As a person who is physically disabled, and who has a speech impediment due to a meningitis from 2007, I am more than aware of how people can talk down to you in a patronising way.
It’s why I am very sensitive about language: for example, even with the best intentions in the world, “dementia friendly communities” conjures up an intense feeling of ‘them against us’.
It’s really important to not do anything which can cause a detriment to any group of people.
If you happen to be living with a condition which could cause you to have difficulties, this is especially important.
A “dementia” might be a disability under the Equality Act, and the person you’re speaking to might not obviously to you be living with a disability – it’s a ‘so-called invisibility’.
But – I’m deadly serious this. People shouldn’t be judged on what they can’t do. We all have failings of some sort. People should be encouraged for what they can do whenever possible. I don’t, likewise, consider the need for policy to embark on ‘non-pharmacological interventions’ as if what I’m talking about is second fiddle: living well with dementia is a complete philosophy for me.
In any other disability, you’d make reasonable adjustments. I see the need to explain how decisions are made to people with dementia as absolutely no different, both under the Equality Act (2010) and morally for a socially justice-oriented nation.
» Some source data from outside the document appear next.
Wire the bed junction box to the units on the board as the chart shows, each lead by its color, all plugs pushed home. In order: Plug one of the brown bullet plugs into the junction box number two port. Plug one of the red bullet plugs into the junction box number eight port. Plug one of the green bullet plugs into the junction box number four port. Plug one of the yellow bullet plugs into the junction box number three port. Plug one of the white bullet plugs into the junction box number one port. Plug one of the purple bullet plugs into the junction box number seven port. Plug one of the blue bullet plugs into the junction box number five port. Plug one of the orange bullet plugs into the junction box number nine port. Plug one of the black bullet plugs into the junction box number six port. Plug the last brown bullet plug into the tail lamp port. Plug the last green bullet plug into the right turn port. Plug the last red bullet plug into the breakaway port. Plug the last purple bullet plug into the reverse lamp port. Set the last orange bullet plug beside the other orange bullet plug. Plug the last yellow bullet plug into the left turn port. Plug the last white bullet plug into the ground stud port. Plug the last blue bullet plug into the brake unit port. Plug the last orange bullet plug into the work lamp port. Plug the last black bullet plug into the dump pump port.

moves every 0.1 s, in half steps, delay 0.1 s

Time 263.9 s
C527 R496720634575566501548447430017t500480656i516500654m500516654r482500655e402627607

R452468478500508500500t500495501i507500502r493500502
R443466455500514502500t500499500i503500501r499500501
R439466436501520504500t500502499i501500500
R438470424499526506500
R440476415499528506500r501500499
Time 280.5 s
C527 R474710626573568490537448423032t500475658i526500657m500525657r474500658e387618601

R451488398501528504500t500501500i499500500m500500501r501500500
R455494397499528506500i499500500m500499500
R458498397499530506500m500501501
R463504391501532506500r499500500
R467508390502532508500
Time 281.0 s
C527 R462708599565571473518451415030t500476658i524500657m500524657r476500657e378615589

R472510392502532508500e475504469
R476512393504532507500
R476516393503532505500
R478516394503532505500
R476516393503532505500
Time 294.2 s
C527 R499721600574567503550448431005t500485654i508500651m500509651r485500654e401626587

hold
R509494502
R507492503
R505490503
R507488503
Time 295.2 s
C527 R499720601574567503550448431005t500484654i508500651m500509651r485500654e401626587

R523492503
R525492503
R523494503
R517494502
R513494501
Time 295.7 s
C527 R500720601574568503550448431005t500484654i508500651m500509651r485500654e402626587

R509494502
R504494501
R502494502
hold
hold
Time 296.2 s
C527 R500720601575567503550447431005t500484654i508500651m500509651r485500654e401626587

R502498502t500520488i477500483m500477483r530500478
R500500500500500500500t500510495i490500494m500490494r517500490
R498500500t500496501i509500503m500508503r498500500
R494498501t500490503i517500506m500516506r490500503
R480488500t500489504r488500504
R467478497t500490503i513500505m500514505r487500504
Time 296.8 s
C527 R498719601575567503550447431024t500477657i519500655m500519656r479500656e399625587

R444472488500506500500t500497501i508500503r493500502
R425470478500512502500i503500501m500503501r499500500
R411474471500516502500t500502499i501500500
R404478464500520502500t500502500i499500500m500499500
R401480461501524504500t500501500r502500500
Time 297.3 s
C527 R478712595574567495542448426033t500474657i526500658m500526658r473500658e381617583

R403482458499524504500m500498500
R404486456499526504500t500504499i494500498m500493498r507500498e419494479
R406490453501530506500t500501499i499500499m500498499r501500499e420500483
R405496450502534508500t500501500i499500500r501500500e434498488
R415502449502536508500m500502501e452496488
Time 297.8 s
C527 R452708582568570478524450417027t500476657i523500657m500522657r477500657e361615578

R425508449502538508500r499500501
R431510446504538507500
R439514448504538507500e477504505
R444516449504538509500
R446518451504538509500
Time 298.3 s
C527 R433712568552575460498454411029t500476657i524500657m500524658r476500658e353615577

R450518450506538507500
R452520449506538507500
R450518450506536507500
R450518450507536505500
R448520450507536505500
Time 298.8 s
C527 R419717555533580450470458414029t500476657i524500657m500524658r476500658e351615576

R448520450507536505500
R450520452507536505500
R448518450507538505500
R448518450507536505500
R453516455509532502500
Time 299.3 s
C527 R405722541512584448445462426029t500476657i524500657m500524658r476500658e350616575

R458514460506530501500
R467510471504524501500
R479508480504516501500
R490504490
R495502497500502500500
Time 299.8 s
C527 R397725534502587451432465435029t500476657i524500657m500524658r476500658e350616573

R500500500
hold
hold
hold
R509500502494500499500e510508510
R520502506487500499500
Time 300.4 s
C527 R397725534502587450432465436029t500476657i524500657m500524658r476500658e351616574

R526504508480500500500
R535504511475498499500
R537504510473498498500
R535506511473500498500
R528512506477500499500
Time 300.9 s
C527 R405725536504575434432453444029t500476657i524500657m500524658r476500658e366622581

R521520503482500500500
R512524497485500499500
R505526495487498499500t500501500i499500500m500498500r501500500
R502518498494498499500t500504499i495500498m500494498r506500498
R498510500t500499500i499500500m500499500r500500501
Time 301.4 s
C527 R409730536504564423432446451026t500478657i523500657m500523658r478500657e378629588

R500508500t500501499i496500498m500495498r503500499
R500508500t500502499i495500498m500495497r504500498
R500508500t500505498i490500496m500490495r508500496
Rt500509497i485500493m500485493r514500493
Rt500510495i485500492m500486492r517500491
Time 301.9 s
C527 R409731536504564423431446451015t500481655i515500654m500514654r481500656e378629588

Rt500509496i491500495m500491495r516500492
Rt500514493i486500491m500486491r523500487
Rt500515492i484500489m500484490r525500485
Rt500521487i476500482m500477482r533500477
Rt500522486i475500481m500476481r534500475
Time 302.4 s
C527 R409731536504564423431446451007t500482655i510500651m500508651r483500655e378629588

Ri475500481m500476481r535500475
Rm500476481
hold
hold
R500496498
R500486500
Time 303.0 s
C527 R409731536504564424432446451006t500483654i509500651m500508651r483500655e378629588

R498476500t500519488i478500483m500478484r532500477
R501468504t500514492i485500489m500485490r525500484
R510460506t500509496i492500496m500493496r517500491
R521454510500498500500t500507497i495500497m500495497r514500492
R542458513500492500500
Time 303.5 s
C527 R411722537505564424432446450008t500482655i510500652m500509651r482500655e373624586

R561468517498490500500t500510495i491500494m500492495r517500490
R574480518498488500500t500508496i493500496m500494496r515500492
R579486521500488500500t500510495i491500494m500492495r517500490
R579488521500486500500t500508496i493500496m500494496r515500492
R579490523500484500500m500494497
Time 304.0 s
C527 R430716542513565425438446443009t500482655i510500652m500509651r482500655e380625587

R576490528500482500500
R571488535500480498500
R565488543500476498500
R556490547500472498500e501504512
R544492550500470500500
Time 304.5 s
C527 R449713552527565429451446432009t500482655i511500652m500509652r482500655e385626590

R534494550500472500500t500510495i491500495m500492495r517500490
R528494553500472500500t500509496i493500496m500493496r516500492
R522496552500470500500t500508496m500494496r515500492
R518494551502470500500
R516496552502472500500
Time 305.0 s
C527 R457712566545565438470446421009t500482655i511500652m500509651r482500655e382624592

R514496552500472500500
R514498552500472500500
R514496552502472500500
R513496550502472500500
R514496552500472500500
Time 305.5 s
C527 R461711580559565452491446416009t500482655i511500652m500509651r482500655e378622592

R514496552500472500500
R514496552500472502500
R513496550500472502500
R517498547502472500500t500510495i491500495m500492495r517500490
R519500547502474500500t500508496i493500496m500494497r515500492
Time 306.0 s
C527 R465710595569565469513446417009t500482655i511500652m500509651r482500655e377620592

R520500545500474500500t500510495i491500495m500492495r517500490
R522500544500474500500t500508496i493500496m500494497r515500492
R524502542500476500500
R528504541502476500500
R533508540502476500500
The excitement about how ‘decisions’ are made was recently described in the book by Prof Daniel Kahneman, “Thinking fast and slow”.
How we hold information for long enough to weigh up the pros and cons fascinates me.
Kahnemann, and others, feel that there are two systems.
System 1 is fast; it’s intuitive, associative, metaphorical, automatic, impressionistic, and it can’t be switched off. Its operations involve no sense of intentional control, but it’s the “secret author of many of the choices and judgments you make”. System 2, on the other hand, is slow, deliberate, effortful. Its operations require attention. (To set it going now, ask yourself the question “What is 13 x 27?”
Kahneman is a hero of mine as in 2002 he was awarded the Nobel Prize for economics, but he is essentially a cognitive psychologist.
In 2001, I was awarded a PhD from Cambridge for my thesis in decision-making in frontal dementia. I was the first person in the world to demonstrate on a task of decision-making that people with frontal dementia are prone to make risky decisions, despite having very high scores on standard neuropsychological tests and having full legal capacity.
Now, one coma later following my meningitis, I have done my postgraduate studies in law, and I have become fascinated by the rather arbitrary way in which our law has developed the notion of mental capacity, based on our ability to make decisions.
People with dementia can lose their ability to make decisions, so decision-making is a fundamental part of their life. As neuroscience and law straddle my life, I should like to make it my personal mission to explain the science of decision-making to people with full capacity, and who happen to have a diagnosis of dementia.
I am all in favour of a world sympathetic to the needs of people living with dementia, but this requires from us as a society much greater literacy in what the symptoms and signs of dementia are. I am not convinced we’re anywhere near that.
In the meantime, I think we can aim to put some other people in the driving seat, and they rarely get put in the driving seat: yes, that’s right, it’s time to engage people with mild dementia in the scientific debate about how decisions are made.